Langit sore di atas Jakarta tampak muram, tertutup awan mendung yang menggantung rendah, seolah mewakili kehancuran yang tengah berkecamuk di dalam dada Anjani Direja. Anjani berdiri mematung di ambang pintu ruang kerja suaminya, Malik Wiratama. Napasnya tercekat, paru-parunya seolah menolak untuk menghirup oksigen. Tangan yang tadi memegang nampan berisi teh hangat kini gemetar hebat, hingga denting cangkir porselen yang beradu dengan tatakan terdengar sumbang di tengah kesunyian rumah mewah itu.
Di depannya, sebuah pemandangan yang seharusnya mustahil terjadi justru terpampang nyata. Malik, pria yang telah ia nikahi selama lima tahun, pria yang selalu ia banggakan kesetiaannya, kini tengah membelit pinggang wanita lain. Dan wanita itu bukanlah orang asing. Dara Mitha Dahayu, sahabat karib Anjani sejak masa kuliah, sosok yang ia anggap sebagai saudara perempuan sendiri, kini tengah tertawa renyah dalam pelukan Malik.
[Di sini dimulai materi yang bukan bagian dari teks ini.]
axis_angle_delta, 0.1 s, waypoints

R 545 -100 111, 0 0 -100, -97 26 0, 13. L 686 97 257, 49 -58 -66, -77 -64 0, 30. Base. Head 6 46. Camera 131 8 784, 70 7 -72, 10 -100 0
Dunia Anjani runtuh dalam sekejap. Rasanya seperti ribuan jarum tajam menusuk jantungnya secara bersamaan. Ia melihat ponsel Malik yang tergeletak di atas meja kerja, layarnya yang menyala menampilkan pesan singkat bernada mesra yang tak sanggup lagi ia baca lebih jauh. Pengkhianatan ini terasa dua kali lipat lebih menyakitkan karena melibatkan dua orang yang paling ia percayai di dunia ini.
"Anjani?"
Suara Malik yang berat dan tenang kini terdengar seperti belati bagi telinga Anjani. Malik melepaskan pelukannya dari Dara, namun tidak ada ekspresi bersalah atau malu di wajahnya. Pria itu justru menatap Anjani dengan tatapan datar, seolah keberadaan istrinya di sana hanyalah gangguan kecil dalam rencananya. Sementara itu, Dara hanya menunduk, menyembunyikan seringai kemenangan yang tipis di balik helai rambutnya yang terurai.
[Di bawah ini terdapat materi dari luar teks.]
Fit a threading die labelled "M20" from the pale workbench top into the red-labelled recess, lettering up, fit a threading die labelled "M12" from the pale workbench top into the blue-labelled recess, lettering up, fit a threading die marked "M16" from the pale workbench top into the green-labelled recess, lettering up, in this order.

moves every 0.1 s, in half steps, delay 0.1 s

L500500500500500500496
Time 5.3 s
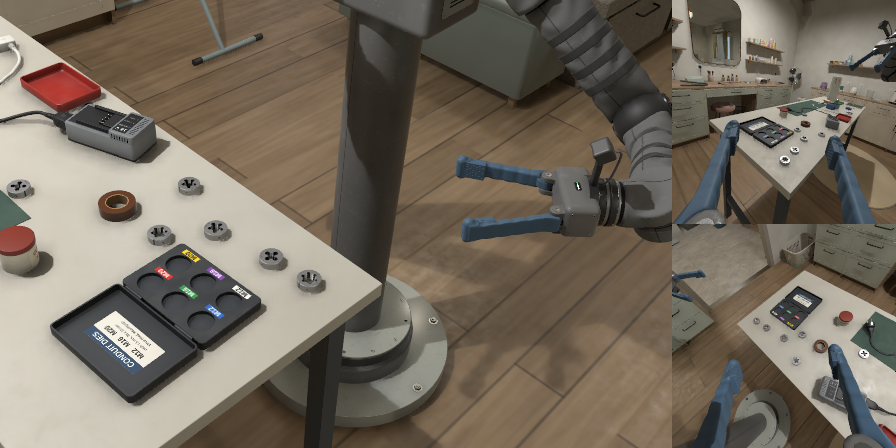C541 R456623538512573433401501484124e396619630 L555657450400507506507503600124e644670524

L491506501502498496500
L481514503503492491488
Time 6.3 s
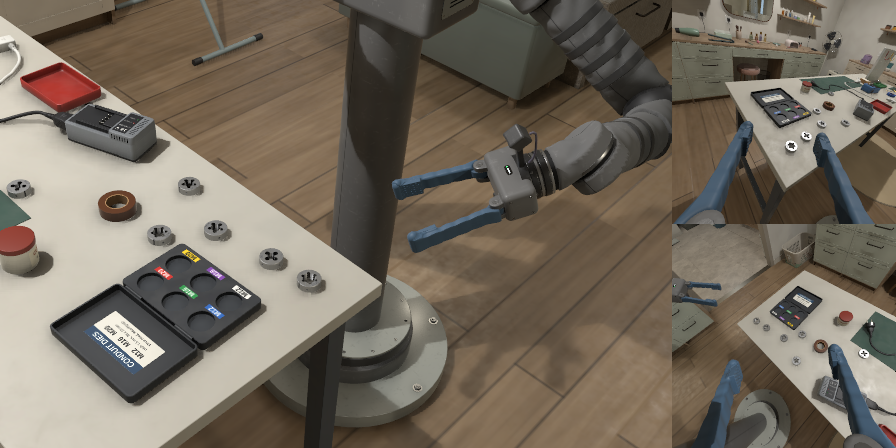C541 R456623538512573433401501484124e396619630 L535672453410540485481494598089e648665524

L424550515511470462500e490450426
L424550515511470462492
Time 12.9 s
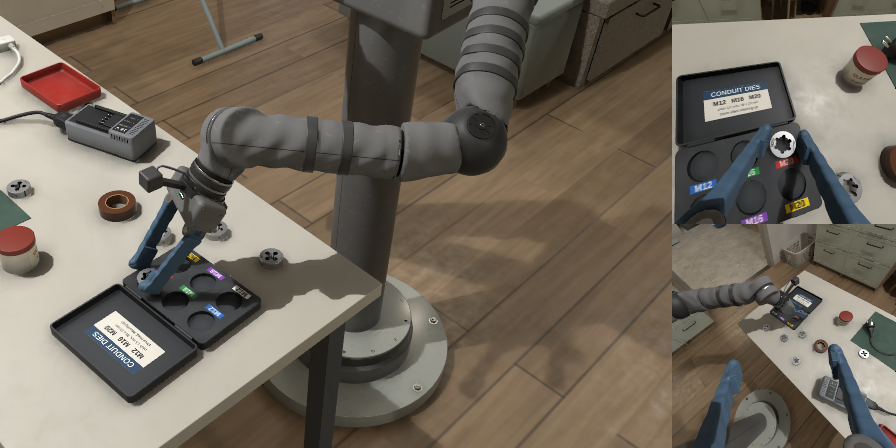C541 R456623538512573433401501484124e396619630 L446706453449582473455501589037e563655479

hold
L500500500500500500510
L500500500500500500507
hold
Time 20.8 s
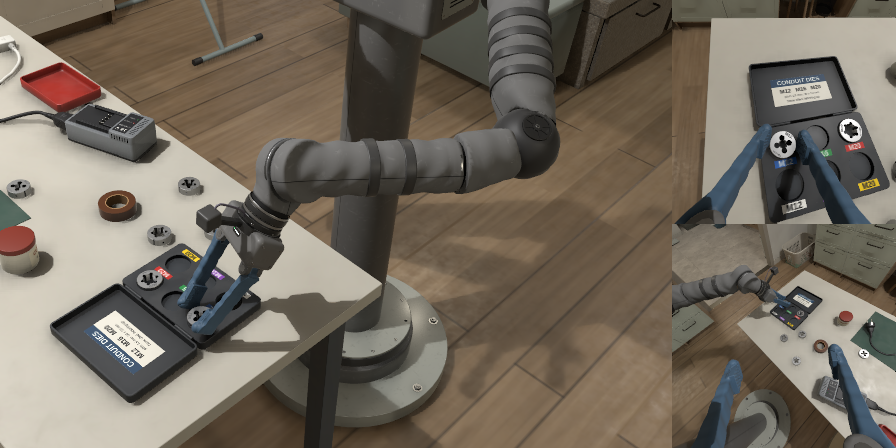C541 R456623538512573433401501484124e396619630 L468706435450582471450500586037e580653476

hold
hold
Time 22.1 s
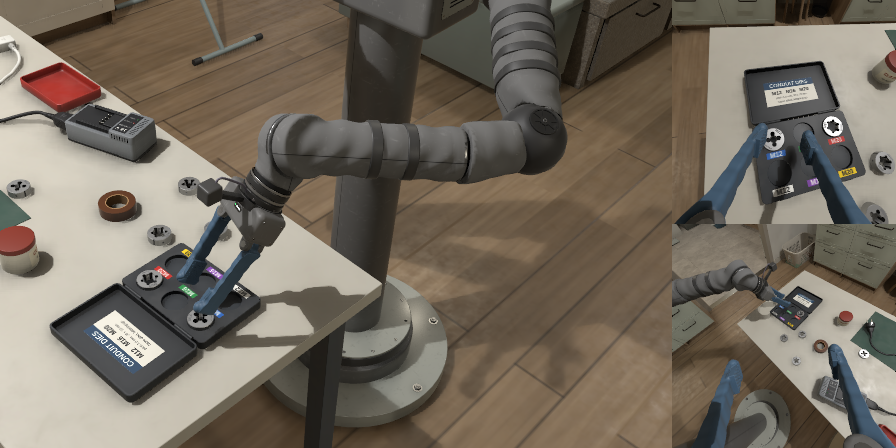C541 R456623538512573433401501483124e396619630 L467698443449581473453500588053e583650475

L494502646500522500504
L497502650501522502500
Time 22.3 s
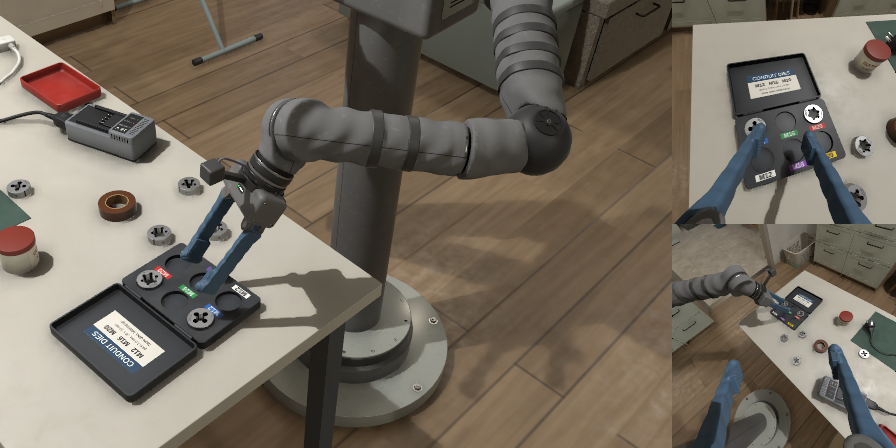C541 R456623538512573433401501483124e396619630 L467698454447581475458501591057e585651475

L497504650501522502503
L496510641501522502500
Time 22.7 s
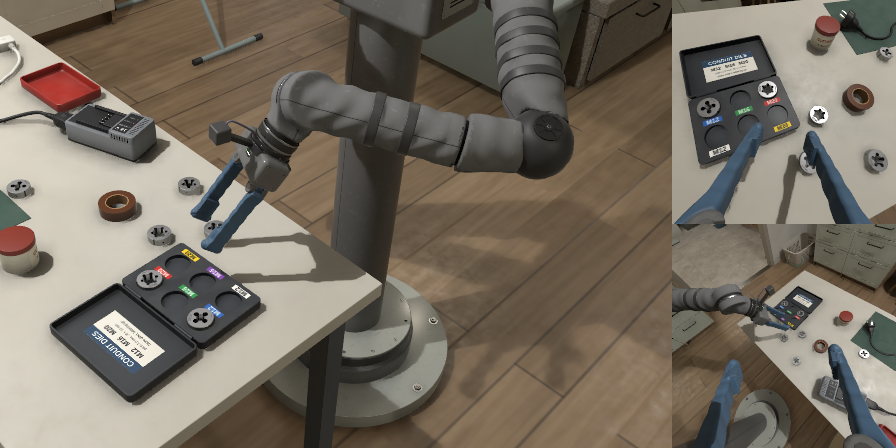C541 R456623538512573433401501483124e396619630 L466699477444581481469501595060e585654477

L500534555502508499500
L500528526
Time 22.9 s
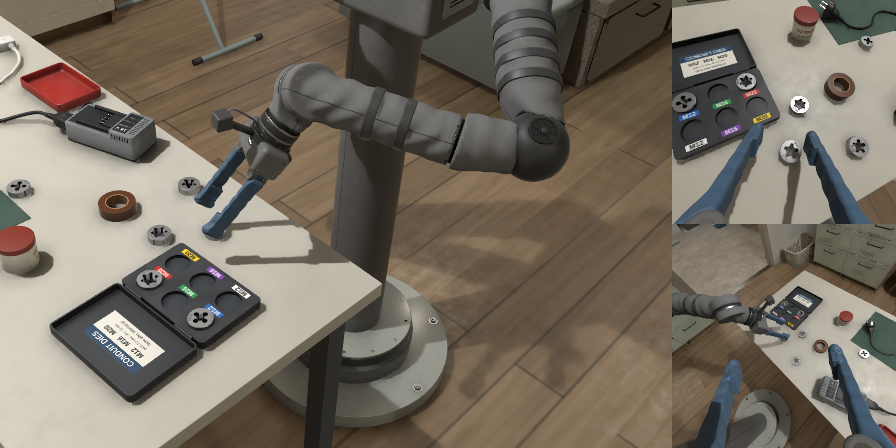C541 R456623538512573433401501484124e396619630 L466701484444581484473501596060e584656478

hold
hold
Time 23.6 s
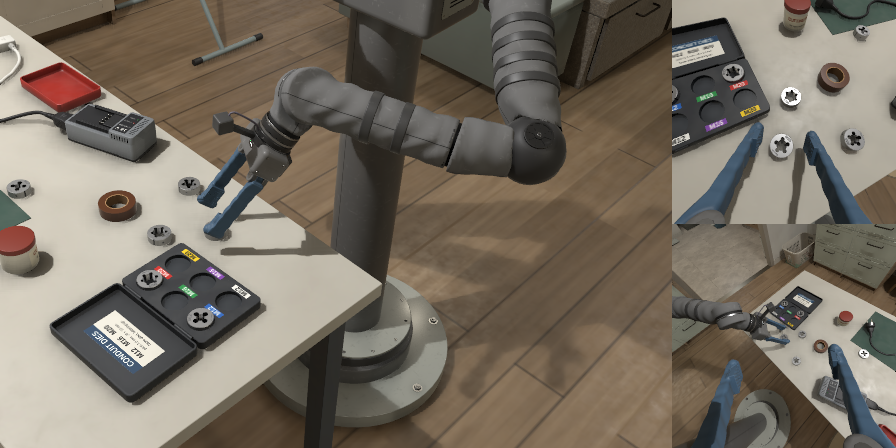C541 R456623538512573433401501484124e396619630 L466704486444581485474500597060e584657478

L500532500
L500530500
Sebelum Anjani mampu mengeluarkan satu patah kata pun dari tenggorokannya yang tercekat, suara melengking yang familiar dan menyakitkan telinga memecah suasana.
"Ada apa ini? Kenapa ribut-ribut di depan pintu? Dasar tidak punya sopan santun!"
****
Bu Anne, ibu mertua Anjani, melangkah masuk ke ruangan dengan angkuh. Jubah sutranya menjuntai di lantai marmer, seolah-olah rumah itu adalah istana miliknya seorang. Matanya yang tajam bak elang segera tertuju pada Anjani. Tanpa bertanya apa yang sebenarnya terjadi, tanpa peduli pada air mata yang mulai menggenang di pelupuk mata menantunya, Bu Anne langsung mengeluarkan taringnya.
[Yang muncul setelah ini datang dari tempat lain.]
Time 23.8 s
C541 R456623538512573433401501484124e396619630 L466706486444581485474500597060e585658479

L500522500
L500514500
"Oh, lihat ini! Si gembel ini berdiri seperti orang linglung. Apa kau tidak punya pekerjaan lain selain memata-matai suamimu, hah?" Bu Anne berjalan mendekat, menunjuk wajah Anjani dengan jari yang dihiasi cincin berlian besar. Suaranya yang cempreng, yang sering Anjani sebut sebagai 'mulut petasan banting', memenuhi ruangan dengan cacian yang menyayat hati.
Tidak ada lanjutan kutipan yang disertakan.